The iPhone Revolution and the Birth of Jailbreaking
In the late 2000s, Apple disrupted the mobile device world with the introduction of the original iPhone. Handheld devices, like the Palm Pilot, and even pseudo-smart phones, like the RIM Blackberry, were available to the brave. But Apple's iPhone was different - it was the first mass-market mobile device that combined music, video, web and phone all in one incredibly built device. It was the first to introduce a physics engine that made a cold glass and metal device feel almost organic. It was also released without a critical component - an app ecosystem.
It didn't take too long for Apple to fix that and open up their app store along with the paradigm shift it had on the packaged software industry. But for those first few years, resourceful engineers and entrepreneurs needed to take things into their own hands - the jailbreak world was born.

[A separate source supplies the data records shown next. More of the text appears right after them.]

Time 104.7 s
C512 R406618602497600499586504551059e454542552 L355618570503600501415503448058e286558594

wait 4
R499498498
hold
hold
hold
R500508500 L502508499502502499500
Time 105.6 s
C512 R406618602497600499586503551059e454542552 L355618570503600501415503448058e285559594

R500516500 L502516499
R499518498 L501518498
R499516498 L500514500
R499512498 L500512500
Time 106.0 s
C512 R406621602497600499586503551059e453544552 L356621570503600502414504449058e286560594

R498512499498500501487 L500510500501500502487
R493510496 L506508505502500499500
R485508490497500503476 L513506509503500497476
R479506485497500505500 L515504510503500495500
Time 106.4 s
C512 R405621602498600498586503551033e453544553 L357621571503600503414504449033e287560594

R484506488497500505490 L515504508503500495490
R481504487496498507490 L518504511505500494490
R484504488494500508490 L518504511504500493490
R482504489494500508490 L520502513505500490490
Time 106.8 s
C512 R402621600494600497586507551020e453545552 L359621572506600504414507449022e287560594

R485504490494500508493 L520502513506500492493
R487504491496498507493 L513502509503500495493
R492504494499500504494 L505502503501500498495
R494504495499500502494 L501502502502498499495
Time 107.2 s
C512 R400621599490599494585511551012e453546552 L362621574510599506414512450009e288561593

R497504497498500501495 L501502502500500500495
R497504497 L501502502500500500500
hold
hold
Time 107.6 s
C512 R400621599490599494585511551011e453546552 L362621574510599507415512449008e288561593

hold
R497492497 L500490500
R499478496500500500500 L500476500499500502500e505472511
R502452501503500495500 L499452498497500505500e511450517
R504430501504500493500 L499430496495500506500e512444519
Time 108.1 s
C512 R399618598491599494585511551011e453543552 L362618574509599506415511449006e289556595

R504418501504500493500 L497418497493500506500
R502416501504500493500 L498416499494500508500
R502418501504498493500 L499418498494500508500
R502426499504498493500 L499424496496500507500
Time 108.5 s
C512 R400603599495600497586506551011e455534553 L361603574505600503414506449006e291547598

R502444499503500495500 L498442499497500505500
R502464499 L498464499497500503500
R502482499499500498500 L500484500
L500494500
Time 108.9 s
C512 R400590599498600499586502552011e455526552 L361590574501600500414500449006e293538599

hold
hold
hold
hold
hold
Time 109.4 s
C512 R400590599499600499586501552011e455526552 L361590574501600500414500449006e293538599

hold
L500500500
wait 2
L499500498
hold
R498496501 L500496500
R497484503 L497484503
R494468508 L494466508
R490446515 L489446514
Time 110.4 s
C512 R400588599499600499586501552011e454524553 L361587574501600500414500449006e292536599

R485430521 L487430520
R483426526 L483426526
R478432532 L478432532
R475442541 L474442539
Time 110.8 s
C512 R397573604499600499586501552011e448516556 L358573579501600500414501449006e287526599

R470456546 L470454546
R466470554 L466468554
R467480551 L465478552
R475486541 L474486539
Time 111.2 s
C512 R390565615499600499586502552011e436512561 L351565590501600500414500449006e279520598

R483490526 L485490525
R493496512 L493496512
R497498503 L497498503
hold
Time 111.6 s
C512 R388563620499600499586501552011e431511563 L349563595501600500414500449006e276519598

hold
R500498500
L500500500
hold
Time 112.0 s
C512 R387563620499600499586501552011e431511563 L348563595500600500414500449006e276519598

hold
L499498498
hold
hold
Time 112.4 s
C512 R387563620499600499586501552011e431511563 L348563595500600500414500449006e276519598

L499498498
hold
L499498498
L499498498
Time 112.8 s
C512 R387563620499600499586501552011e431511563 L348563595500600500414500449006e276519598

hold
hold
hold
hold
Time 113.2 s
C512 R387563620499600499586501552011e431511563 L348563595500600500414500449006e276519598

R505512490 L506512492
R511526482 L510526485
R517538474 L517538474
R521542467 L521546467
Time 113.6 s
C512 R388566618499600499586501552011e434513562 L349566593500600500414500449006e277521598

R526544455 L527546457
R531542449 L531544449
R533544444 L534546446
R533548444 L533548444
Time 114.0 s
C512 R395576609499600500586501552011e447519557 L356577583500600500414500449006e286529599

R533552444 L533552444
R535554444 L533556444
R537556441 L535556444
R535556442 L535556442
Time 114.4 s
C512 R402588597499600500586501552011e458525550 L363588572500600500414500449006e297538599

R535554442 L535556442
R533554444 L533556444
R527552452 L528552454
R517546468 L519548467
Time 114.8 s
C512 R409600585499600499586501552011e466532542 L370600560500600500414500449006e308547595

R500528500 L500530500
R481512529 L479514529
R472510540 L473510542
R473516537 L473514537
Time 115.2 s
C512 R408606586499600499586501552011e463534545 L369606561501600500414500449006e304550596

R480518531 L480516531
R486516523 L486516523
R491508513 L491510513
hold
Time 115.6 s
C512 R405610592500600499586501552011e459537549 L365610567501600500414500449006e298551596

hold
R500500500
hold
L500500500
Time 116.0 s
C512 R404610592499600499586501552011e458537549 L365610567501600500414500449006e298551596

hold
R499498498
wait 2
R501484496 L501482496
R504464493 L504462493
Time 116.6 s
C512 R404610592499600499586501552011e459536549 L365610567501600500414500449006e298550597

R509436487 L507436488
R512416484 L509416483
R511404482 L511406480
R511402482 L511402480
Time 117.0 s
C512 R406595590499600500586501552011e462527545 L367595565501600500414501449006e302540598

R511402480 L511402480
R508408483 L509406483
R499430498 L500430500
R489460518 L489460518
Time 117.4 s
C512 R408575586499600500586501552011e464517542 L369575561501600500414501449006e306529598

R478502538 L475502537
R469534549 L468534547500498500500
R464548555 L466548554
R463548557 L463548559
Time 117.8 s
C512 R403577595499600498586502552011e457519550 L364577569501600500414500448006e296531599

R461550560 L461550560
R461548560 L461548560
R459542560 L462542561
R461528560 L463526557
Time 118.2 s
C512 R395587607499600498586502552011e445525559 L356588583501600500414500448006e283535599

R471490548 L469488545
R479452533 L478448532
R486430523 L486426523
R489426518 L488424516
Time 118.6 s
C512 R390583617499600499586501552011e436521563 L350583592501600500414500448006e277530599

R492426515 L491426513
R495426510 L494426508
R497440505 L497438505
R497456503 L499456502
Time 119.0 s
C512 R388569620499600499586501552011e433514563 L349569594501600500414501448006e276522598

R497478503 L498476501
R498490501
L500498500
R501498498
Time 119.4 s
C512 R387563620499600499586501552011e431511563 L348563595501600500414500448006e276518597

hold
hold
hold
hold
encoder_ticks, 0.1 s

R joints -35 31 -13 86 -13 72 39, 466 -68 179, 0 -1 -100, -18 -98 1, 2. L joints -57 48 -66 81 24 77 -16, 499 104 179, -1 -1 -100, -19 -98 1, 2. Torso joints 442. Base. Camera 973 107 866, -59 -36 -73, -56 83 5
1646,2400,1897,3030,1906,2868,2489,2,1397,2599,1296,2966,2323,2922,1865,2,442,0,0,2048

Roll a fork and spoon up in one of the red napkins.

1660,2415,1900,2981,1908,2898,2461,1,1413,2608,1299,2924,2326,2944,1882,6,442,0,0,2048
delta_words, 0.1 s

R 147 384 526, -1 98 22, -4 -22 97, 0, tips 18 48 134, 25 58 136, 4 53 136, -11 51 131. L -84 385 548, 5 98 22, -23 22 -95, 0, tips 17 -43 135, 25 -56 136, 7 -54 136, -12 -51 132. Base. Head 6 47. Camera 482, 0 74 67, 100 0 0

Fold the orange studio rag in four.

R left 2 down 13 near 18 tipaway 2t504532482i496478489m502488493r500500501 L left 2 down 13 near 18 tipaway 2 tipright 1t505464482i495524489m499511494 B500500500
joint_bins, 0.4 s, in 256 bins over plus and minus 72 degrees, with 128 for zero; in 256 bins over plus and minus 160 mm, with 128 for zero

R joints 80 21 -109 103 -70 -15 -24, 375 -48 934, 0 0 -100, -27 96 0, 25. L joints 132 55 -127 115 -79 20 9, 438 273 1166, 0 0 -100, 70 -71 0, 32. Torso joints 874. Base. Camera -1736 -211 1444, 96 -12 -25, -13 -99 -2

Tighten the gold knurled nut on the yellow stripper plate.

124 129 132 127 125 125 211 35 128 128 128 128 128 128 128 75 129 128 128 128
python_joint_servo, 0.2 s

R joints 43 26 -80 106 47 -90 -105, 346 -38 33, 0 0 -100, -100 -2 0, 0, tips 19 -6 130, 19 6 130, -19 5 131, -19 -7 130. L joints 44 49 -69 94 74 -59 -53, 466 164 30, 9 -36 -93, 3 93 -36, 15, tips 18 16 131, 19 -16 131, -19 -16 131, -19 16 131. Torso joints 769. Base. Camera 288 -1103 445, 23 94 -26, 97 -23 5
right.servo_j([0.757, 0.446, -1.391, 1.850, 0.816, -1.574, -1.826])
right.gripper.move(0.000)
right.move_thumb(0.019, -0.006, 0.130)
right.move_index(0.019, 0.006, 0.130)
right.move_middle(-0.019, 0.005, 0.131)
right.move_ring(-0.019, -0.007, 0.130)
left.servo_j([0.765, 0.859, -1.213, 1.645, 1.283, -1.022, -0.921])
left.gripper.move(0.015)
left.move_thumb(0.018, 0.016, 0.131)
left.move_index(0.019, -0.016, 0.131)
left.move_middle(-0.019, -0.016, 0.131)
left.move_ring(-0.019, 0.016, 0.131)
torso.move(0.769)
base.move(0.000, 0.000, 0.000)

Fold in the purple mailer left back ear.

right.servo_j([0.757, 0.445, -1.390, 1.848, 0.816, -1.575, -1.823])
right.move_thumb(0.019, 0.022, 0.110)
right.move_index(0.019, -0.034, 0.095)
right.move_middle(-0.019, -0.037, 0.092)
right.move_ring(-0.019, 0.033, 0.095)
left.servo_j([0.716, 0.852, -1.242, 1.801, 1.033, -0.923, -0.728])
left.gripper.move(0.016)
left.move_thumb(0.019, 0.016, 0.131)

My Three Years in the Jailbreak Community
I spent three years building software in the jailbreak community for iPhones. It was an exciting time where anything was possible because of the freedom jailbreaking provided to developers to access and control what the iPhone could do. With that freedom came risk, though. Everyone that built software for jailbreak devices and those that jailbroke their phones all knew it and accepted that risk - the benefits were there.
Eventually, Apple caught up both with the app store and new features for iOS, along with closing up more and more of the security issues that jailbreaking exploited.
The AI Revolution: Déjà Vu?
How does this relate to the current AI environment? AI, particularly Generative AI (GenAI) and Large Language Models (LLMs), were the first mass-market AI technologies to really capture the imagination of non-technical people. Here was a technology that built on years and years of work in machine learning to create a simple-to-use tool that could do amazing things that felt... organic.
Just like with Apple's original iPhone, the first generation of AI is missing the ability to really break out of its own models and do things that people can only dream of. Model Context Providers (MCPs) solve this problem. Now the brain has a body it can work with to actually do things it's thinking about.
The Coming AI Jailbreak Crisis
Once the AIs have broader access to the "real world" via MCPs, the attack surface of AIs moves from the potential of an AI saying something incorrect or possibly offensive to actually doing harm. An AI with access to a bank system can incorrectly transfer funds. An AI with access to your company data can accidentally release that data to the public.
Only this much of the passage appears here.